Skytrain Jakarta–BSD Disiapkan Jadi Feeder MRT dan LRT Jabodetabek

Hajiumrahnews.com — Pemerintah mulai membuka wacana pengembangan moda transportasi baru bernama Skytrain untuk memperkuat konektivitas kawasan penyangga menuju simpul angkutan massal utama di Jabodetabek, termasuk MRT dan LRT.

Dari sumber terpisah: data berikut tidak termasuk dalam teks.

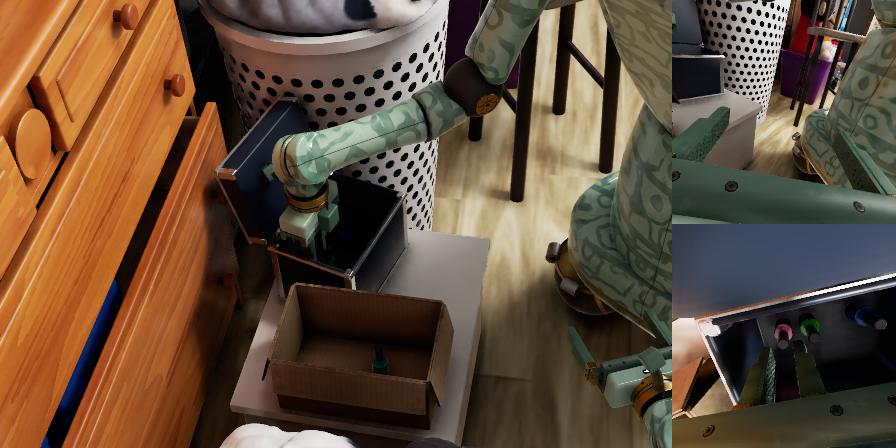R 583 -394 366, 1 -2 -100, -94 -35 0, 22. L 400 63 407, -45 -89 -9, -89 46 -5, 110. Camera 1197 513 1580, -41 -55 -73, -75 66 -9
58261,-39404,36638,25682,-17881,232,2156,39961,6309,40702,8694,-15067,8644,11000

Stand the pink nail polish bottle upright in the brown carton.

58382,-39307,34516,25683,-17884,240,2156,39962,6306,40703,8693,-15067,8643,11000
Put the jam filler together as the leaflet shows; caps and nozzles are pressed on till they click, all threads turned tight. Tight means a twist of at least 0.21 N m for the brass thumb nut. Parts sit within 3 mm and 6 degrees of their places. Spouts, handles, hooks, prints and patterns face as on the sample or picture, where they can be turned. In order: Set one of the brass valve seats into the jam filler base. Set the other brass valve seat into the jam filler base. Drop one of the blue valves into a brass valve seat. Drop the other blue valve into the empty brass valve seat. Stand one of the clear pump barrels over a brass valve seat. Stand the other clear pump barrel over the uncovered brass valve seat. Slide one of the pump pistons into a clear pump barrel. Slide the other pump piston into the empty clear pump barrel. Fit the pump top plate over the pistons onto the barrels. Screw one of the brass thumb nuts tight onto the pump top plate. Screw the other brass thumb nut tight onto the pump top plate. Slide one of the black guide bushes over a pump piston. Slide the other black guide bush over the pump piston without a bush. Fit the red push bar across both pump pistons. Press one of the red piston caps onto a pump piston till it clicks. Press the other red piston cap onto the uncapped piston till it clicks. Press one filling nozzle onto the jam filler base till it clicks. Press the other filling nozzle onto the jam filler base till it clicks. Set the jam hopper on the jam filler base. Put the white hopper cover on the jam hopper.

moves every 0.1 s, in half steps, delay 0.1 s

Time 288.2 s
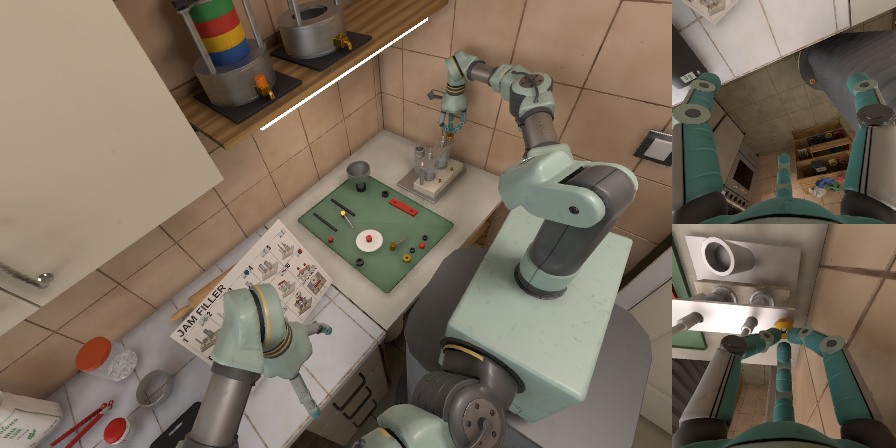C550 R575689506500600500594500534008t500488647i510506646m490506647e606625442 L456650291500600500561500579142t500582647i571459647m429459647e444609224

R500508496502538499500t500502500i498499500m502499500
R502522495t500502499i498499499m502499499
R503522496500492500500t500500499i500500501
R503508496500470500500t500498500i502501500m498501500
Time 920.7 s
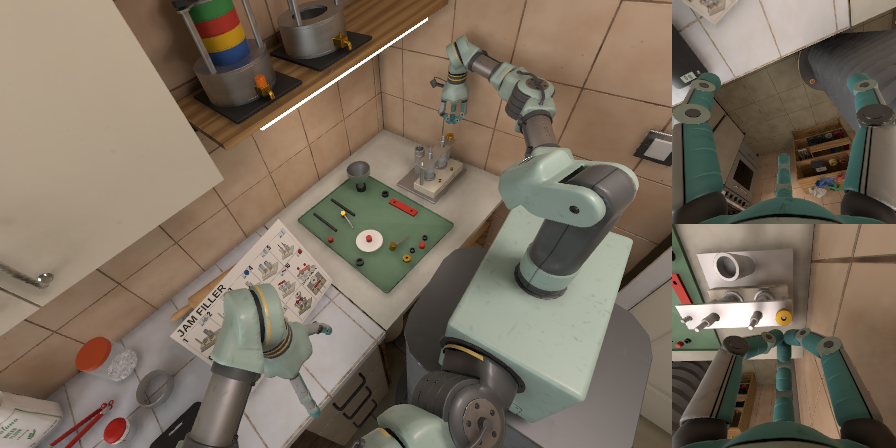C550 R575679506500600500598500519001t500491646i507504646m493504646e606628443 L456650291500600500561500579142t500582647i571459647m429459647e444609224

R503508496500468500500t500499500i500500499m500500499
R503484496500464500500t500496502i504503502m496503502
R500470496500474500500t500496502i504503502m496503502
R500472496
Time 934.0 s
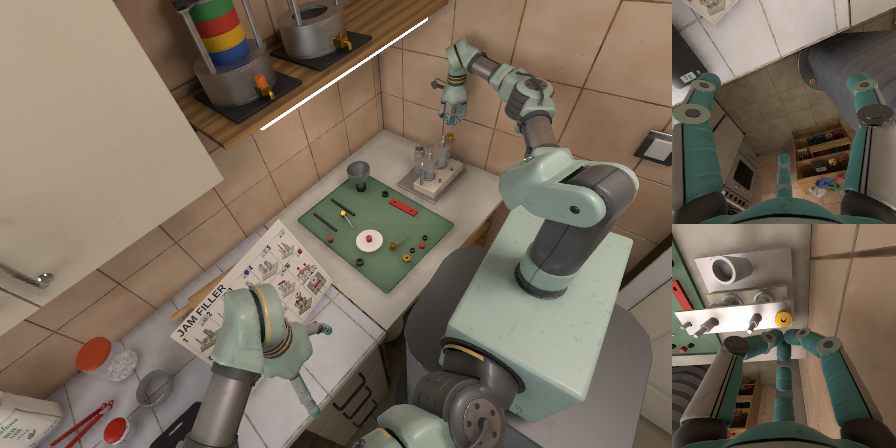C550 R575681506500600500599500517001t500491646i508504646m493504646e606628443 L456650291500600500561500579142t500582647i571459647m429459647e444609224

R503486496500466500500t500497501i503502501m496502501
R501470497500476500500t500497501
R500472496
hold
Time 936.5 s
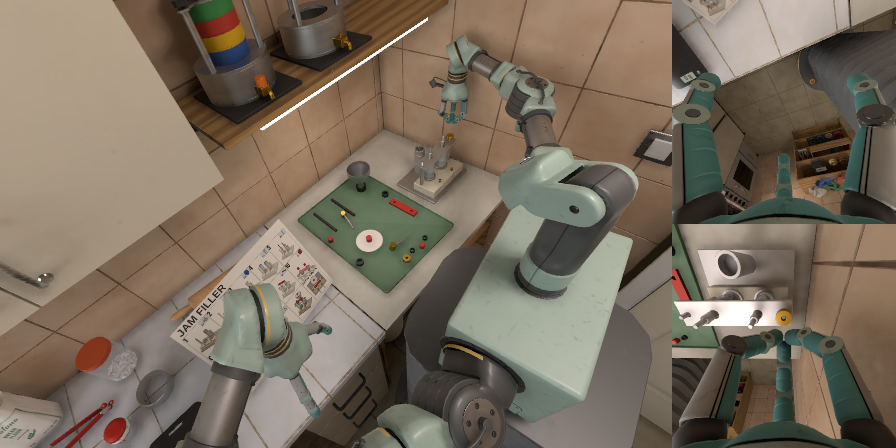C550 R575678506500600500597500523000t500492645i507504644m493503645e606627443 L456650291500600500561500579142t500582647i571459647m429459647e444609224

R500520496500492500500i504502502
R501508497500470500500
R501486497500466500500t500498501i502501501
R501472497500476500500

Direktur Jenderal Integrasi Transportasi dan Multimoda Kementerian Perhubungan, Risal Wasal, mengatakan Skytrain dirancang sebagai kereta berpenggerak mandiri dan bukan berbasis kabel seperti kereta gantung. Moda ini akan difungsikan sebagai pengumpan atau feeder dari kawasan hunian menuju jaringan transportasi massal.

“Kami mencoba ada satu jenis kereta baru yang kita sebut Skytrain. Sarana ini berpenggerak sendiri, bukan cable train, dan kita siapkan sebagai feeder,” ujar Risal kepada CNBC Indonesia, Senin (5/1/2026).

Rute Jakarta–BSD Lewat Tangsel

Salah satu koridor yang tengah dikaji adalah jalur selatan Jakarta yang menghubungkan kawasan Bumi Serpong Damai (BSD), Tangerang Selatan, menuju Stasiun MRT Lebak Bulus. Rute ini diproyeksikan melewati wilayah Bintaro atau Pondok Cabe.

“Feeder MRT Lebak Bulus kita konsepkan dari BSD. Bisa lewat Bintaro atau masuk Tangerang Selatan menuju Pondok Cabe. Ada dua opsi jalur,” kata Risal.

Pengembangan ini diarahkan untuk memperpendek jarak tempuh masyarakat dari kawasan permukiman menuju simpul transportasi massal, sekaligus mengurangi ketergantungan terhadap kendaraan pribadi.

Feeder untuk LRT Jabodebek

Selain kawasan selatan, pemerintah juga mengkaji pengembangan Skytrain di wilayah timur Jabodetabek. Moda ini dirancang untuk mendukung operasional LRT Jabodebek, khususnya di kawasan Cibubur hingga wilayah Bogor.

“Yang satu lagi mendukung LRT Jabodebek di Cibubur, dari Mekarsari sampai ke Cariu, Jonggol, menuju Stasiun Cibubur,” ujar Risal.

Dengan pengembangan tersebut, jangkauan layanan LRT diharapkan semakin dekat dengan kawasan permukiman warga.

Atasi Masalah First dan Last Mile

Risal menilai tantangan utama transportasi Jakarta saat ini bukan lagi pada jalur utama. Infrastruktur MRT, LRT, dan BRT telah tersedia, namun persoalan akses awal dan akhir perjalanan masih menjadi hambatan.

“Kita punya trunk line, tapi masalahnya ada di first mile dan last mile. Bagaimana masyarakat dari Bogor, Bekasi, dan Tangerang bisa menjangkau simpul MRT atau LRT dengan mudah,” katanya.

Skytrain diproyeksikan menjadi solusi transportasi yang mudah, aman, nyaman, dan terjangkau bagi masyarakat, sekaligus memperkuat integrasi antarmoda di kawasan metropolitan Jabodetabek.